Posted: Wed Jul 03, 2002 11:07 am
by WiZARD
Maybe simpy will create array?

Posted: Fri Jul 05, 2002 1:17 am
by WiZARD
Your welcome Michelle! :)

My turn then.

Posted: Sun Jul 07, 2002 5:35 pm
by Goober
Since your taken care of, I'll go ahead with my problem.

I'm farely new with php, but not stupid.

When I query information that was submitted into a database prior, my result is: Resource id #3

I used to remember what to do in this situation, but I completely forgot somehow. Someone please help me out.

Posted: Sun Jul 07, 2002 8:42 pm
by Oleg Butuzov
Resource id #3 -?????????

HM?!?! You try to put link indefiner into the data base!
like

Code: Select all

<?
$user="flashsoft";
$pass="me";
$host="localhost";
$database="flashsoft";

$link=mysql_connect($host, $user, $pass);
mysql_select_db($database);


mysql_query("INSERT INTO `table` (`link`) VALUES ('$link')"; // here is problem
// just change a var name

?>



regards...

Posted: Sun Jul 07, 2002 9:12 pm
by Goober
I'm sorry but your going to have to be more specific. :lol:

Posted: Mon Jul 08, 2002 3:18 am
by Oleg Butuzov
I did not undestud you. (BAD ENGLISH =( )

Resource id #3 - this is link of the mysql connection... so can not put it into data base =(.

Posted: Mon Jul 08, 2002 9:14 am
by Goober
Yes, I know that. I haven't been trying to put that into the database. I previously entered numbers, they entered just like they should, they are there. When I query them I get that: Resource Id #3, and I dont know what to do from there.

Posted: Wed Jul 10, 2002 1:46 am
by Oleg Butuzov
Goober wrote:When I query them I get that: Resource Id #3, and I dont know what to do from there.


Your vars have same names like link indentifier... may be...

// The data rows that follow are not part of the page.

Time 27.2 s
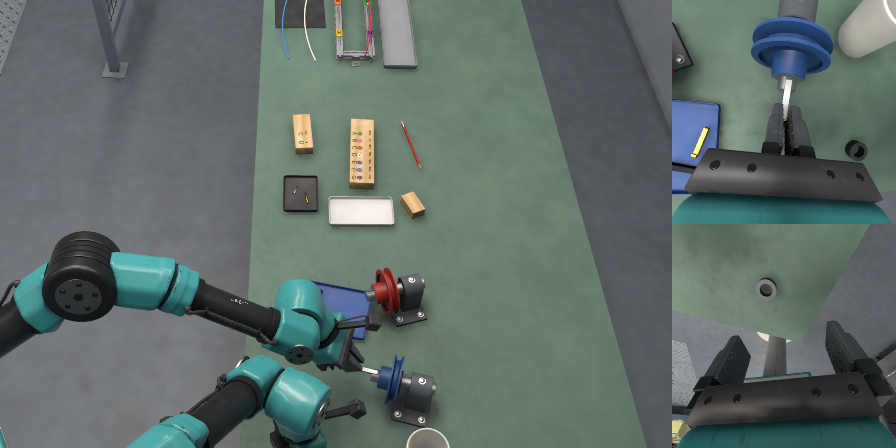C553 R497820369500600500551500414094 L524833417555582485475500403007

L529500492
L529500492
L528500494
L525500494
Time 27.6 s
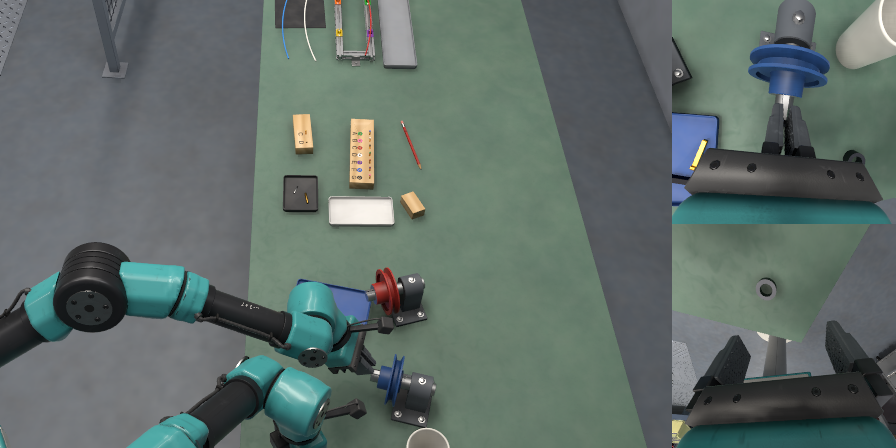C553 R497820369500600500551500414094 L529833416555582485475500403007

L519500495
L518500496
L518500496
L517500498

Show me please a sours file, i after that I tell you where i mistake...

da code...

Posted: Thu Jul 11, 2002 7:03 am
by Goober

Code: Select all

$link = mysql_connect( "$dbhost","$dbuser","$dbpass" );
 if ( ! $link )
   die( "You did something wrong.  You are very stupid.  Fix it.<br>" );
      
$select = mysql_select_db( $dbname ) or die ( "You did something wrong.  You are very stupid.  Fix it.<br>" );

$result_wins = mysql_query( "SELECT sum(wins) FROM record" );
$var = mysql_fetch_array($result_wins);     
         if ($var == $four) 
        echo $var;


Thus, when I echo $var, I get "Array". :roll:

Posted: Thu Jul 11, 2002 7:09 am
by elitecodex
Try something like this:

Code: Select all

$result_wins = mysql_query("SELECT SUM(wins) AS wins_total FROM record") or die(mysql_error());
$var = mysql_fetch_array($result_wins)
if ( $var['wins_total'] == $four )
    echo $var['wins_total'];


When you are calling mysql_fetch_array, you are getting an array of all the fields in the current record, you have have to tell it which one. See if this works.

Will

Posted: Thu Jul 11, 2002 7:28 am
by Goober
OMFG....I love you so much. If I ever meet you in person, I'll molest you... :lol: